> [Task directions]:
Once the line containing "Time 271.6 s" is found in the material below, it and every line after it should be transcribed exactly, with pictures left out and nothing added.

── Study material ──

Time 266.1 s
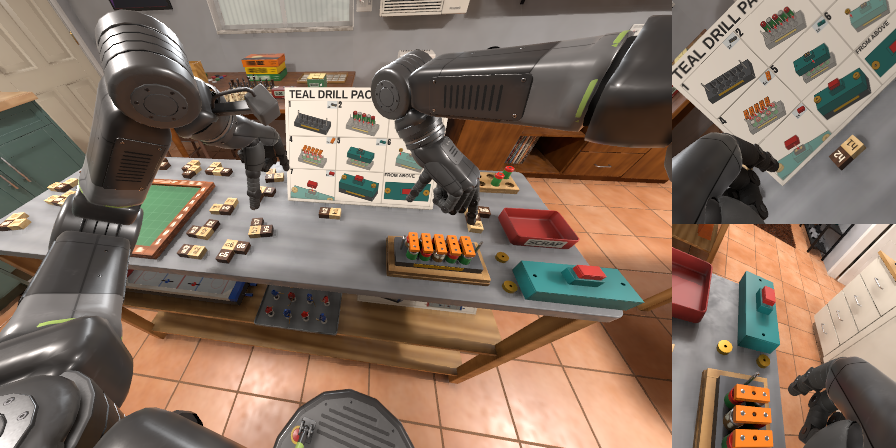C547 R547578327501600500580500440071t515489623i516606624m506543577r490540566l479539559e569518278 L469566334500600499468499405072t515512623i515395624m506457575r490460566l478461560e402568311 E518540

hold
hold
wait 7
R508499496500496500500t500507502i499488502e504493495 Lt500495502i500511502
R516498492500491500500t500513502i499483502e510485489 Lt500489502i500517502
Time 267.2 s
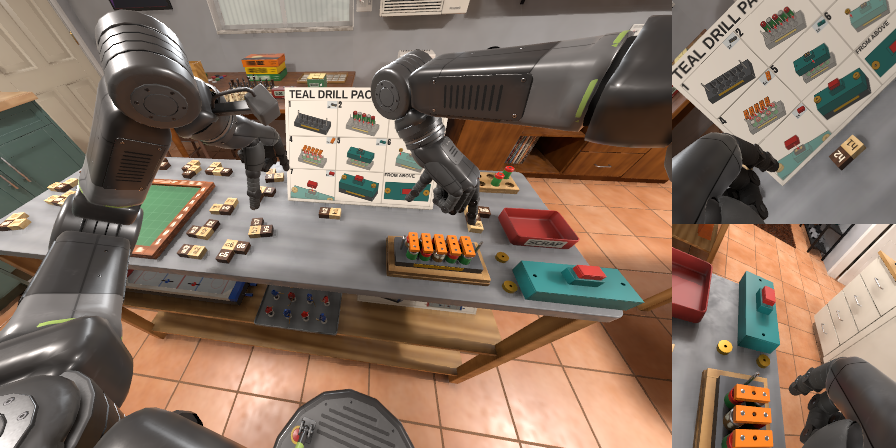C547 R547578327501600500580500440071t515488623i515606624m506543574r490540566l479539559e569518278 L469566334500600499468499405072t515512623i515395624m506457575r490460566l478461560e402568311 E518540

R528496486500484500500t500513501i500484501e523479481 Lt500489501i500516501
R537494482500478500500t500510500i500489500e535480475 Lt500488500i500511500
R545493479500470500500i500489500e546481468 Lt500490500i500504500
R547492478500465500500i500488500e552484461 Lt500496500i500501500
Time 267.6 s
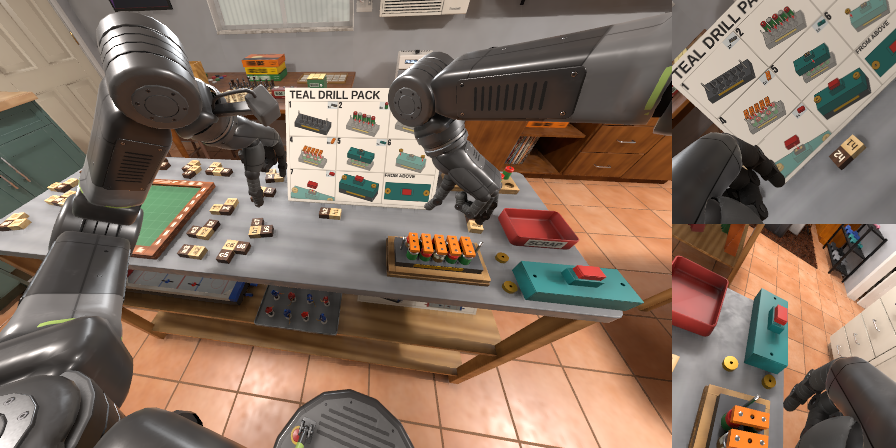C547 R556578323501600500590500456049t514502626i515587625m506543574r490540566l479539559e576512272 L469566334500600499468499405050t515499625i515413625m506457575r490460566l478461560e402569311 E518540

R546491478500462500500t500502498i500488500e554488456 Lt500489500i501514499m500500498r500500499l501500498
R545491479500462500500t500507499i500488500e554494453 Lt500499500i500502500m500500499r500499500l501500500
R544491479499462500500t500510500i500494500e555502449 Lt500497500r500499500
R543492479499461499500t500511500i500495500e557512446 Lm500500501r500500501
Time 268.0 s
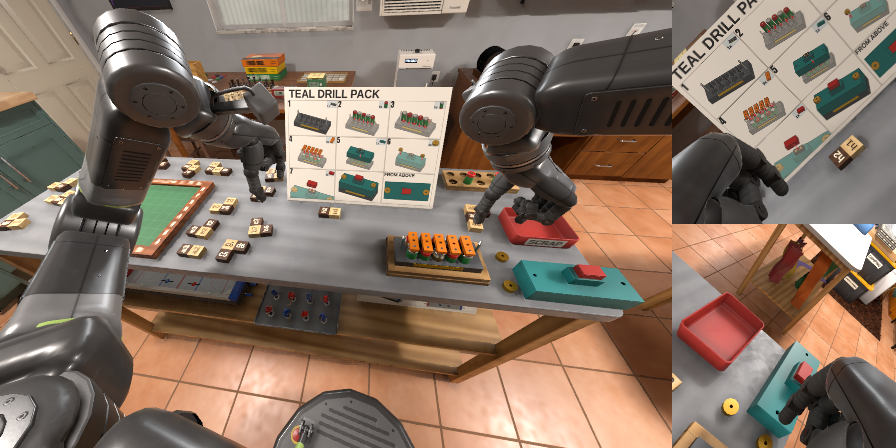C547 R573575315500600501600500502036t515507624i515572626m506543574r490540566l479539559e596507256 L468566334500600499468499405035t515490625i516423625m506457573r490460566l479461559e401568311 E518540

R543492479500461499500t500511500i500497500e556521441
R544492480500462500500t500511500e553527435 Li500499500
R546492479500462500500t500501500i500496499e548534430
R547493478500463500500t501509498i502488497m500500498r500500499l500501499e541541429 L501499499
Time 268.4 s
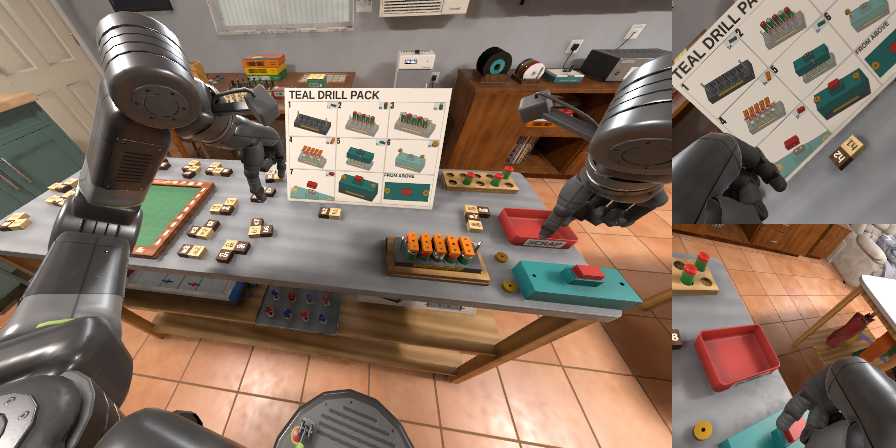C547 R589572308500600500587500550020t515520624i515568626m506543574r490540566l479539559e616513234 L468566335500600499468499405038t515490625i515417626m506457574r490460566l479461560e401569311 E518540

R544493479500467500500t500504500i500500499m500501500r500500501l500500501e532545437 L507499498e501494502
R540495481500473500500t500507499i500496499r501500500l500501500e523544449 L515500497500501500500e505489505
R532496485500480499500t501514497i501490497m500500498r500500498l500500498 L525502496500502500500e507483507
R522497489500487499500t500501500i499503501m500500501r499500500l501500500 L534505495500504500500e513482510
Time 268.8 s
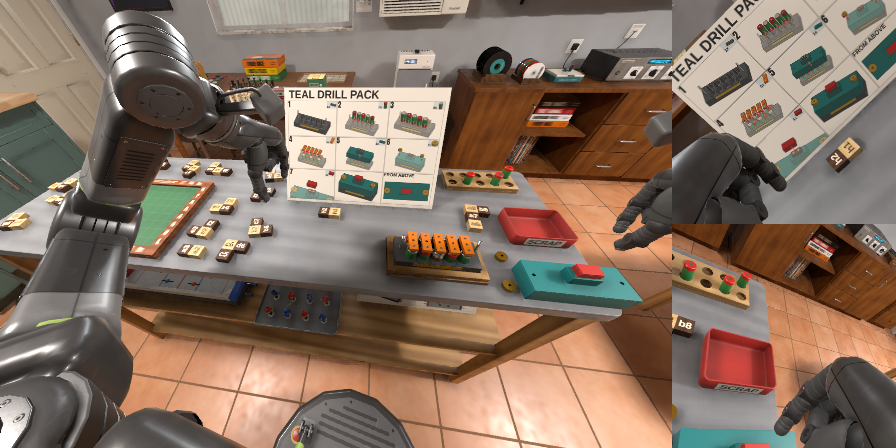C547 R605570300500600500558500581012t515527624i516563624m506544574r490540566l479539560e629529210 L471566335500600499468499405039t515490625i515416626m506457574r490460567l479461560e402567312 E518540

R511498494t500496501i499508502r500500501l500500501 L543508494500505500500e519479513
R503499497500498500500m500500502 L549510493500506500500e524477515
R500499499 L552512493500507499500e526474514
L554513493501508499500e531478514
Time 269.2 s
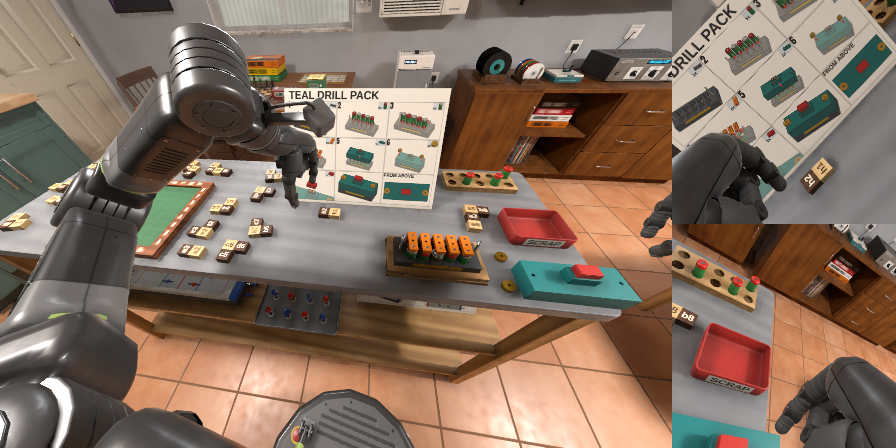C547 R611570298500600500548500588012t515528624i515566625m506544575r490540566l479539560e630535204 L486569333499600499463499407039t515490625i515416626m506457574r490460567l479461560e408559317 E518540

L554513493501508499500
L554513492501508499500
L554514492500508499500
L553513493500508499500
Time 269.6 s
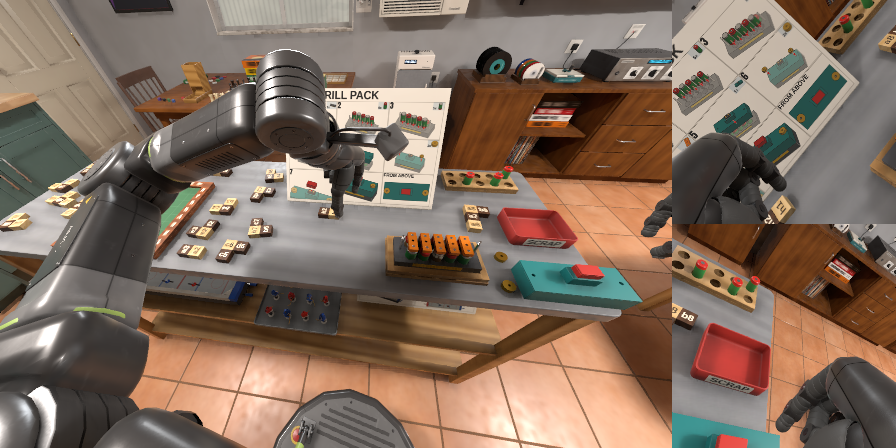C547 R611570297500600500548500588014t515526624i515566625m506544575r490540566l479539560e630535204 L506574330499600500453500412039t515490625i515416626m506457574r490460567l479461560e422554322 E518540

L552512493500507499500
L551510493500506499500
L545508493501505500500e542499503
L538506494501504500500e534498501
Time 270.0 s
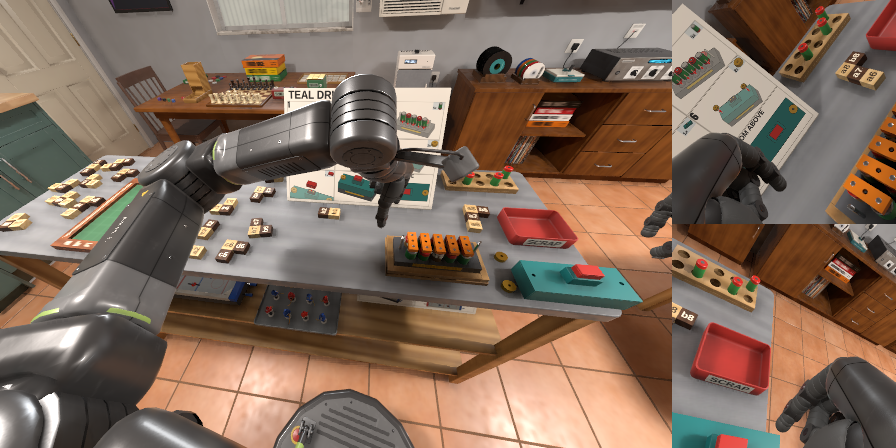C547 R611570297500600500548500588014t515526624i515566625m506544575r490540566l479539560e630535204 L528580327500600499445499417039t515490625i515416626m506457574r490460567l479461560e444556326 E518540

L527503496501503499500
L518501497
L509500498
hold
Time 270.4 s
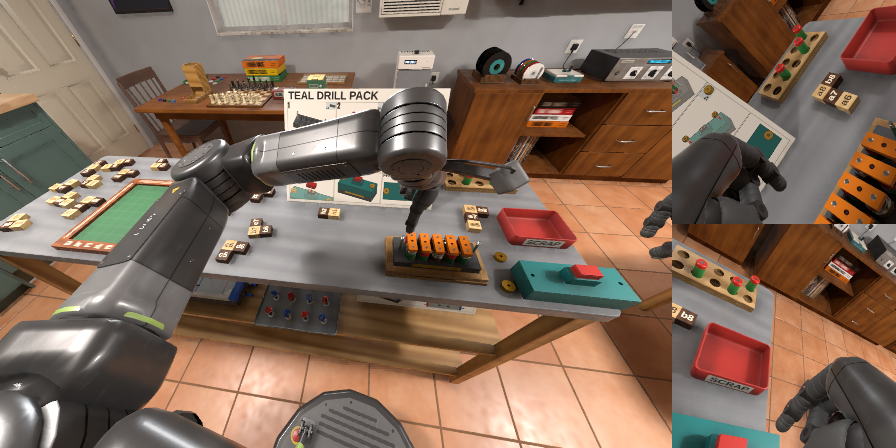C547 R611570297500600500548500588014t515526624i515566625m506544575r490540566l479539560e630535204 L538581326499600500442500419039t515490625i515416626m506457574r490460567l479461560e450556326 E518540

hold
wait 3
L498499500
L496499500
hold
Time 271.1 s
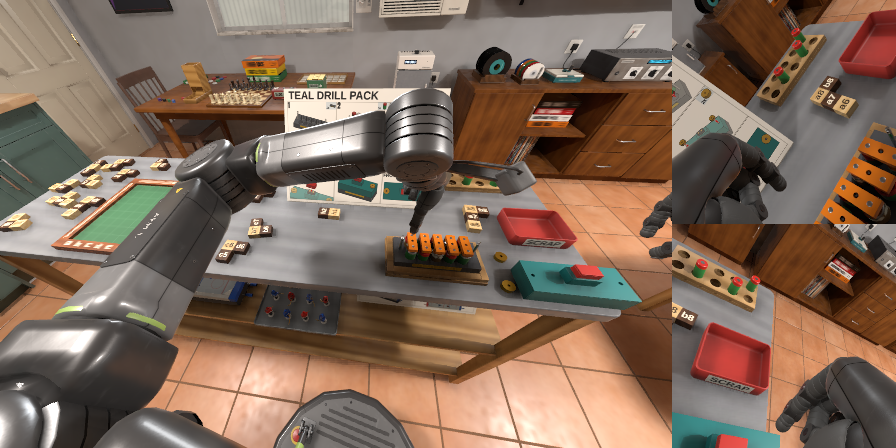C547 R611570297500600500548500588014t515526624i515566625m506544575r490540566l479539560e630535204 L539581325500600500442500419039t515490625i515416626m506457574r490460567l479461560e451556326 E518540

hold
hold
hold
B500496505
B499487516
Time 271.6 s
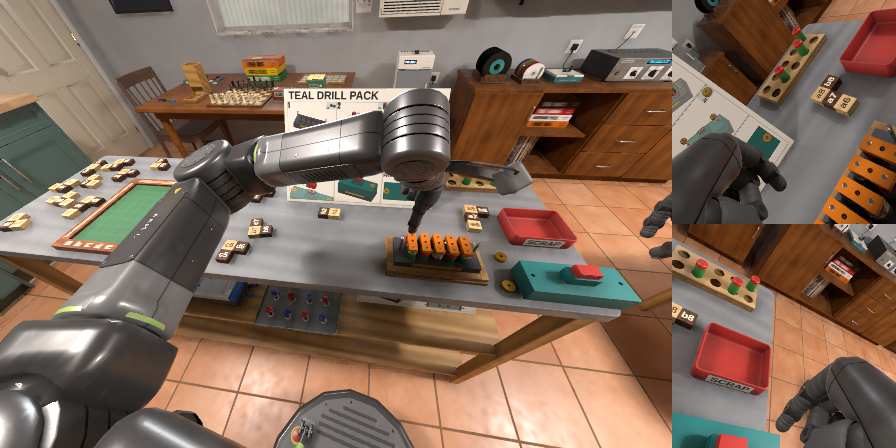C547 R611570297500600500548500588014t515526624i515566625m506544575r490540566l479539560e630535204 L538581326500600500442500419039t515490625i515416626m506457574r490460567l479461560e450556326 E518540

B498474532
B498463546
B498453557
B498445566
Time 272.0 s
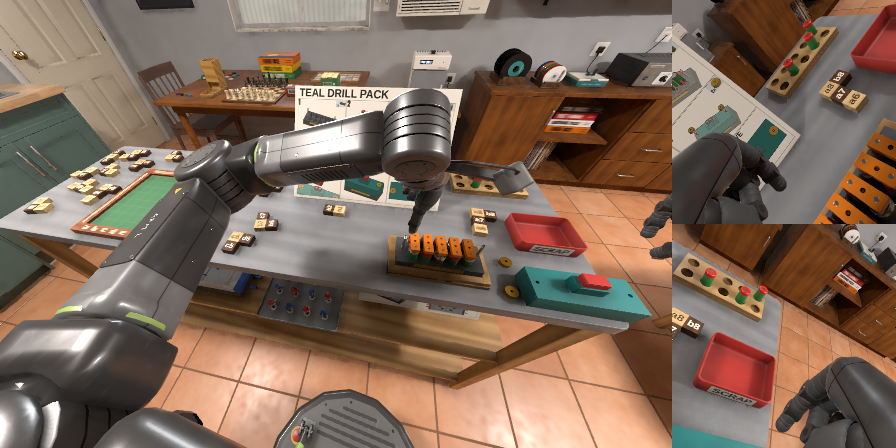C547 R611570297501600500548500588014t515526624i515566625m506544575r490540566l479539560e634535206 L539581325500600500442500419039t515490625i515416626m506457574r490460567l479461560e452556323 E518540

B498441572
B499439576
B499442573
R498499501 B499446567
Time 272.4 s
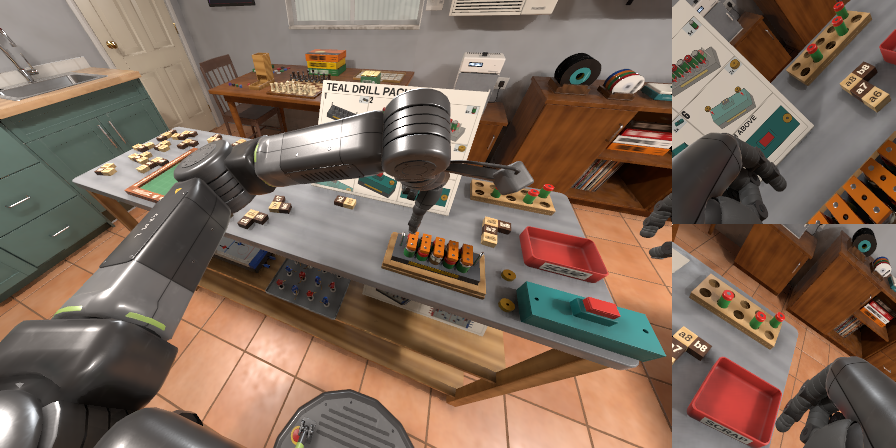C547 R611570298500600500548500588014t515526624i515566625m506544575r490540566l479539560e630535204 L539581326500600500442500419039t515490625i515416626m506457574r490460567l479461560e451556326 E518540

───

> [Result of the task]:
Time 271.6 s
C547 R611570297500600500548500588014t515526624i515566625m506544575r490540566l479539560e630535204 L538581326500600500442500419039t515490625i515416626m506457574r490460567l479461560e450556326 E518540

B498474532
B498463546
B498453557
B498445566
Time 272.0 s
C547 R611570297501600500548500588014t515526624i515566625m506544575r490540566l479539560e634535206 L539581325500600500442500419039t515490625i515416626m506457574r490460567l479461560e452556323 E518540

B498441572
B499439576
B499442573
R498499501 B499446567
Time 272.4 s
C547 R611570298500600500548500588014t515526624i515566625m506544575r490540566l479539560e630535204 L539581326500600500442500419039t515490625i515416626m506457574r490460567l479461560e451556326 E518540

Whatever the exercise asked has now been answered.